"Sa evacuare una città?" I colloqui-incubo per lavorare da Google

Ogni anno arrivano un milione di curriculum. E l'azienda è dieci volte più selettiva di Harvard

"Sa evacuare una città?" I colloqui-incubo per lavorare da Google

Negli anni '80 bisognava lavorare a Wall Street o almeno in banca, nei '90 non c'era altro posto che Microsoft, sempre in cima alle classifiche della qualità dell'ambiente di lavoro. I rampanti di oggi, che non sono più i Gordon Gekko del film o i «padroni del mondo» di Tom Wolfe, hanno un obiettivo su tutti: lavorare a Google. L'unica alternativa, se proprio non si sopporta di doversi vestire da nerd con i pantaloni troppo larghi e troppo corti e la maglietta con una stampa di ispirazione internettiana, è indossare un girocollo e mandare un curriculum ad Apple. Si vestono così pure i commessi dei negozi e si danno certe arie come se li avesse assunti direttamente Steve Jobs buonanima.

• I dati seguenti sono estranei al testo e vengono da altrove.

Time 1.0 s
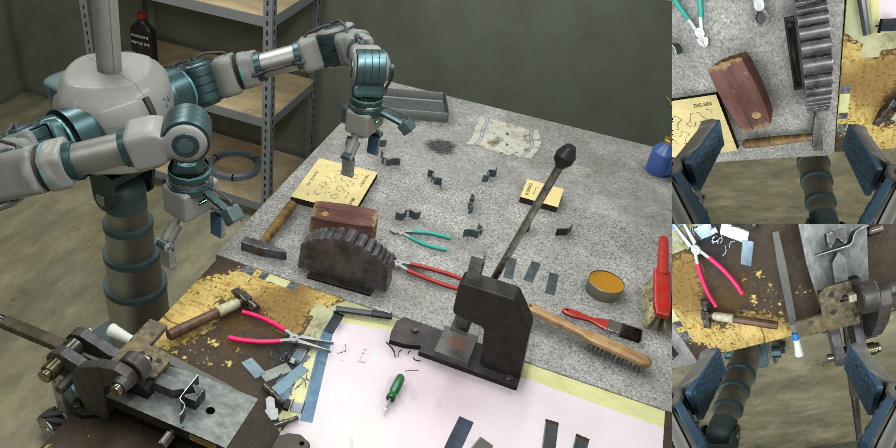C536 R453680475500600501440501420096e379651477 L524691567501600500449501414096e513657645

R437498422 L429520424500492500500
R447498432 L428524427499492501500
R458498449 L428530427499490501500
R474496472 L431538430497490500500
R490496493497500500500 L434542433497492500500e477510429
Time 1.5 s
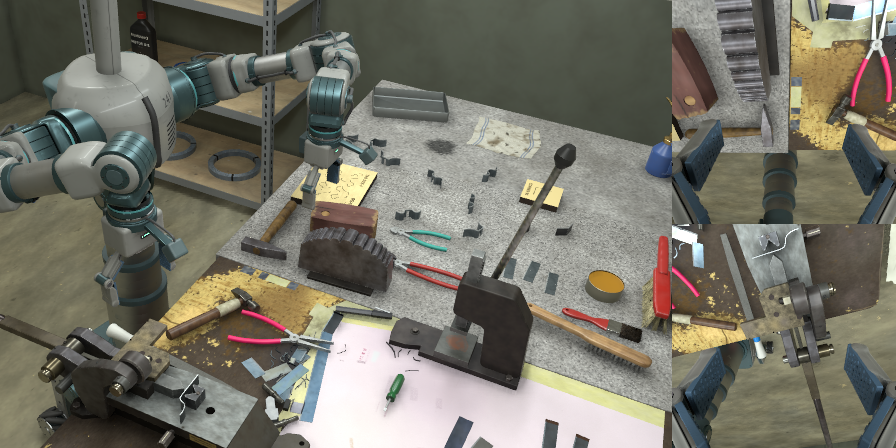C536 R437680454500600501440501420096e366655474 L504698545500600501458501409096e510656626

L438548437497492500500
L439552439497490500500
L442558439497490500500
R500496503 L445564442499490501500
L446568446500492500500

Del resto se sei nel posto di lavoro giusto sei il padrone del mondo, anche se sei un nerd. Vedi la battuta di uno dei protagonisti di Revolution, la serie tv americana del momento ambientata in un mondo in cui la corrente elettrica se n'è andata per non tornare più, un posto selvaggio in cui a malapena ci si ricorda com'era prima il pianeta: «Prima che andasse via la luce lavoravo in un posto che si chiamava Google. E avevo 80 milioni di dollari in banca».
Così si costruisce un mito. Nell'ampia pubblicistica la sede dell'azienda a Mountain View, California, è sempre colorata, allegra, moderna ed è leggendaria la sala giochi interna dove la pausa cappuccino e biliardino che per un ministeriale ha il marchio del fancazzismo, si trasforma magicamente in pensatoio. I capi sono comprensivi e geniali e in più non portano la cravatta. Le paghe sono generose e non ci sono colleghi noiosi ma al massimo creativi dalla personalità originale.

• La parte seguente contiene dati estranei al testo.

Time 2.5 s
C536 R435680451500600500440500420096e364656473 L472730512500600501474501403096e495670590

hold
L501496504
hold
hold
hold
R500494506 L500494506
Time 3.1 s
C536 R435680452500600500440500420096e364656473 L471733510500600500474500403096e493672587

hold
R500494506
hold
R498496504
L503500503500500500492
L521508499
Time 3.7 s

Non per niente il motore di ricerca più cliccato del modo riceve ogni anno un milione di richieste di assunzione. Superano la selezione solo un candidato ogni 137. Il che rende Google dieci volte più selettiva della selettiva università di Harvard, dove gli ammessi sono uno su quattordici. Il mito, specialmente in tempo di crisi, resiste a ogni colpo, rimbalzano perfino le accuse di non rispettare la privacy dei «clienti» e di cedere troppo facilmente alle pressioni della censura cinese.

Per ora è solo la letteratura a gettare ombre. Douglas Coupland, quello di Generazione X, in J Pod racconta di un'azienda della net economy burocratica e contorta in cui i membri di un reparto vengono scelti da un meccanismo automatico che raggruppa, insensatamente, tutti i dipendenti i cui cognomi iniziano con la J. E da pochi giorni è uscito il libro di William Poundstone che va al cuore del problema cercando di rispondere alla domanda del titolo: Sei abbastanza sveglio per lavorare in Google? Chi ha sostenuto un colloquio, svela Poundstone, si è trovato a dover affrontare i quesiti più squinternati e incomprensibili dai tempi di «Chi Vespa mangia la mela».

I selezionatori possono chiederti cose come: «Elabora un piano di evacuazione di San Francisco». Oppure «Avete un milione di fogli di carta, ciascuno dei quali è il curriculum di uno studente universitario. Dovete ordinarli secondo l'età dello studente. Come fate?».
Come si risponde a domande del genere? E serve di più essere geni o furbetti del quartierino? L'autore del saggio consiglia innanzitutto di non accontentarsi delle soluzioni semplici. Meglio le risposte altisonanti e astruse per far capire quanto siete geniali. Conclusione? «La new economy -scrive Poundstone- ne ha preso atto. In un colloquio si può stabilire se una persona ha una conversazione gradevole, e si può fare qualche domanda tecnica per scartare chi è decisamente incapace, ma, al di là di questo, tanto varrebbe affidarsi al lancio dei dadi, ha scritto Bram Cohen, fondatore dell'azienda di software Bit-Torrent.

Il responsabile delle risorse umane della Google, Laszlo Bock, ha detto in modo ancor più succinto: i colloqui sono del tutto inattendibili nel prevedere le prestazioni». Stai a vedere che rivalutano le raccomandazioni all'italiana.